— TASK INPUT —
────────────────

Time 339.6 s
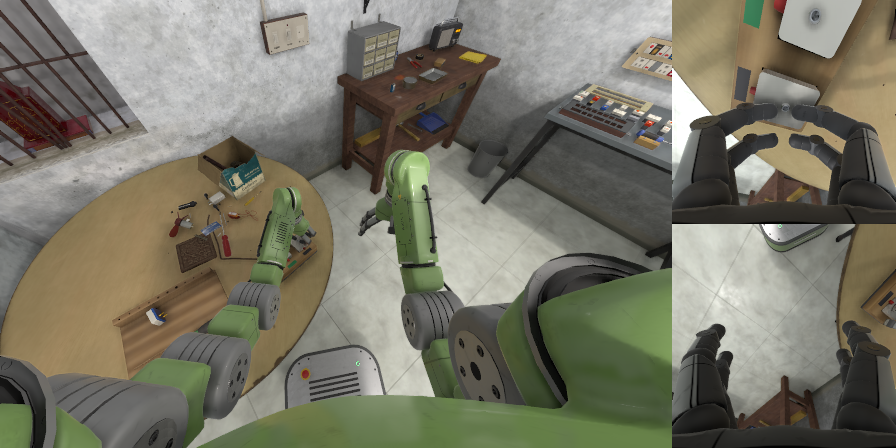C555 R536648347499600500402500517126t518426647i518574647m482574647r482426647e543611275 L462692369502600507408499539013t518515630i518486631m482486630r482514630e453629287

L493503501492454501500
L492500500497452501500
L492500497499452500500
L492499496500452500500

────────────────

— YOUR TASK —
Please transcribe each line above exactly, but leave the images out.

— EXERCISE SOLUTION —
Time 339.6 s
C555 R536648347499600500402500517126t518426647i518574647m482574647r482426647e543611275 L462692369502600507408499539013t518515630i518486631m482486630r482514630e453629287

L493503501492454501500
L492500500497452501500
L492500497499452500500
L492499496500452500500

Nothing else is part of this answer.